Sean Park is Senior Malware Scientist within Trend Micro’s Machine Learning Group, an elite team of researchers solving highly difficult problems in the battle against cybercrime. His main research focus is deep learning based threat detection including generative adversarial malware clustering, metamorphic malware detection using semantic hashing and Fourier transform, malicious URL detection with attention mechanism, OS X malware outbreak detection, semantic malicious script autoencoder, and heterogeneous neural network for Android APK detection. He previously worked for Kaspersky, FireEye, Symantec, and Sophos. He also created a critical security system for banking malware at a top Australian bank.

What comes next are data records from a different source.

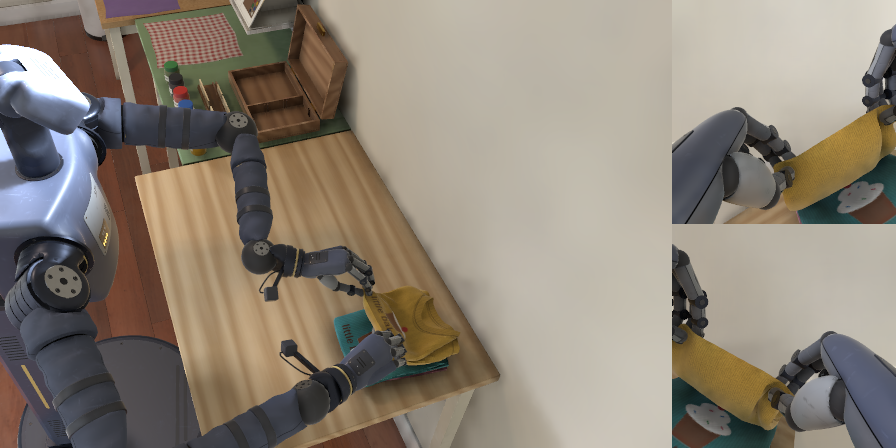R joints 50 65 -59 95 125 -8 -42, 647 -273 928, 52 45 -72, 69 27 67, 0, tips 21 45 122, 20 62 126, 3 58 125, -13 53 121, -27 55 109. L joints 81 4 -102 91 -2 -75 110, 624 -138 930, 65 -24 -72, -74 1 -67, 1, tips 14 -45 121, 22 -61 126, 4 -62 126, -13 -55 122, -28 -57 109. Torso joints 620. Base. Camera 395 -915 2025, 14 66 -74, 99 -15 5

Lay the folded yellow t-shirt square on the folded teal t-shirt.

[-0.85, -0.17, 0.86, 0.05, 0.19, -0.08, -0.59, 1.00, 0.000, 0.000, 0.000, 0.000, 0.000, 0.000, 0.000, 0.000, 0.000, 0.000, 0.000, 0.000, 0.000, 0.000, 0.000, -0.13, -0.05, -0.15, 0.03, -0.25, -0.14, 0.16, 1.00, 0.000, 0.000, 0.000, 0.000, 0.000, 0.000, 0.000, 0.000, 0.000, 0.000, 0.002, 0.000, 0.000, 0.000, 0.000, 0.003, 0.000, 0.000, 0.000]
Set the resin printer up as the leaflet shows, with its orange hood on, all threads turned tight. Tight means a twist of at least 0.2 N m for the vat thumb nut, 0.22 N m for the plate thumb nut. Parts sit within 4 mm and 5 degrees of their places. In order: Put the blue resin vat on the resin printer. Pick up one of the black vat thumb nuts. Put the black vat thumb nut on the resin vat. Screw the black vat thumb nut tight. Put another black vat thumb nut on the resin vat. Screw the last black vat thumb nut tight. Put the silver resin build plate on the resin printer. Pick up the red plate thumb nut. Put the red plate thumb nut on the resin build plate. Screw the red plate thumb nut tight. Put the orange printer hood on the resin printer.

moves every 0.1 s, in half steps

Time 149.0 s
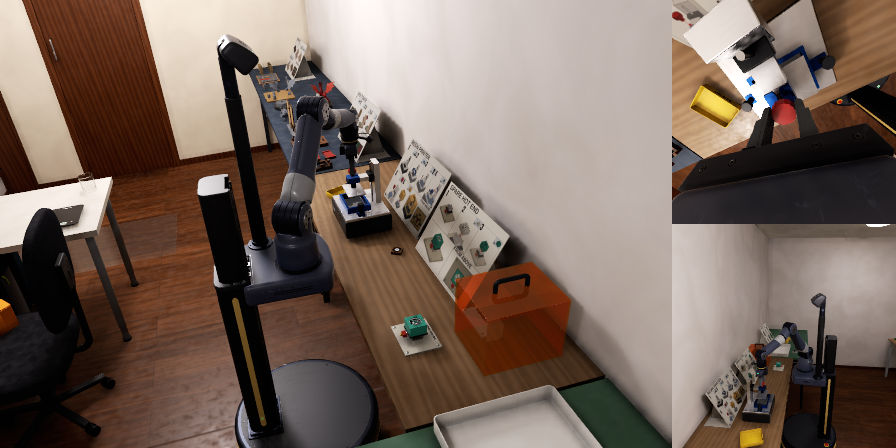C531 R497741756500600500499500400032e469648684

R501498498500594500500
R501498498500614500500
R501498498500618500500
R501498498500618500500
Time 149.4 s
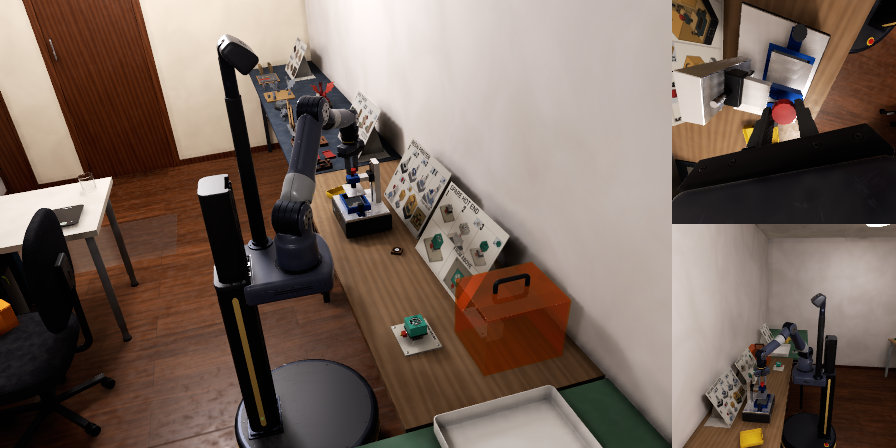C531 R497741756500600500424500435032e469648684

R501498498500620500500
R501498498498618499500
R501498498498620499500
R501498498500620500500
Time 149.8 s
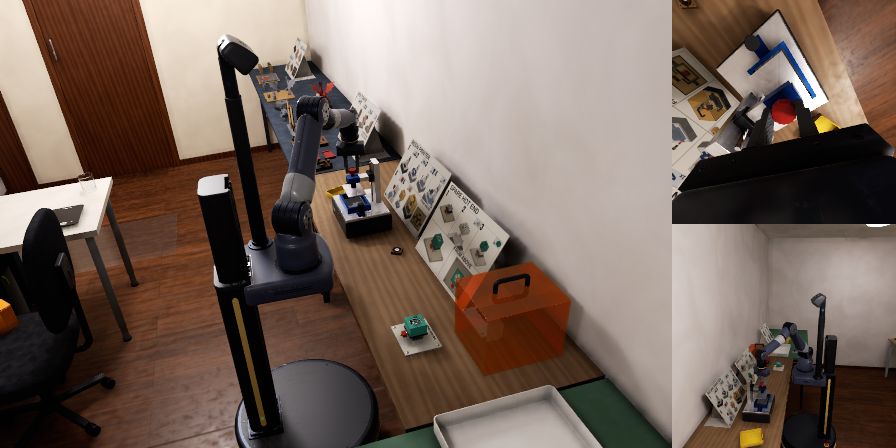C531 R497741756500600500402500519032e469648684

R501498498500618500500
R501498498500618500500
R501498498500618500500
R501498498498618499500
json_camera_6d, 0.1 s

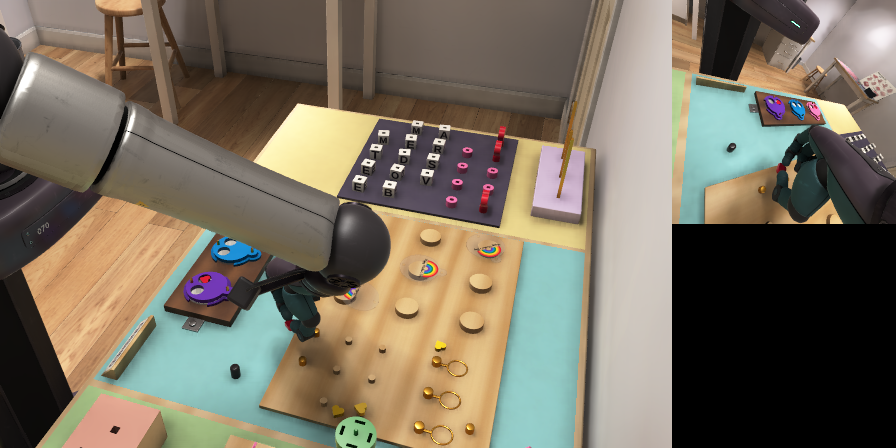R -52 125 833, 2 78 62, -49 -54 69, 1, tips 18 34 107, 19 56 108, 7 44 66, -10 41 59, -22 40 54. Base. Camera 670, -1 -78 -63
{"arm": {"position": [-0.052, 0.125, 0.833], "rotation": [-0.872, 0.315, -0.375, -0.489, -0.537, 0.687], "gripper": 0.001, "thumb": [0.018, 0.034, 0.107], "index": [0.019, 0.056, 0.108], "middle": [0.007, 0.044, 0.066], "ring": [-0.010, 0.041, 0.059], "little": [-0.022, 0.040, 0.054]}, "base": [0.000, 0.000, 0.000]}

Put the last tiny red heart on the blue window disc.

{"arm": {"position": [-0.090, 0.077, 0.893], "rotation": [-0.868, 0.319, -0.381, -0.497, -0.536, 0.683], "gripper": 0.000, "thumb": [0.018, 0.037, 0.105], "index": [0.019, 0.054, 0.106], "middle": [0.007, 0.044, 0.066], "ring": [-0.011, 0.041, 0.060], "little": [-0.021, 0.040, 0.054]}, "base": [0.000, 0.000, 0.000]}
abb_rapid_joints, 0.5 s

Kelly Shortridge is currently a Product Manager at SecurityScorecard, the security risk management platform. In her spare time, she researches applications of behavioral economics and behavioral game theory to information security, on which she’s spoken at conferences internationally, including Black Hat, Hacktivity, Troopers, and ZeroNights. Previously, Kelly was the Product Manager for cross-platform Detection capabilities at BAE Systems, within the Applied Intelligence division, and also co-founded a mobile monitoring and access control startup called IperLane, where she served as COO for almost two years. Prior to IperLane, Kelly was an investment banking analyst at Teneo Capital, responsible for coverage of the data security, intelligence and analytics sectors, advising clients on M&A and capital raising assignments.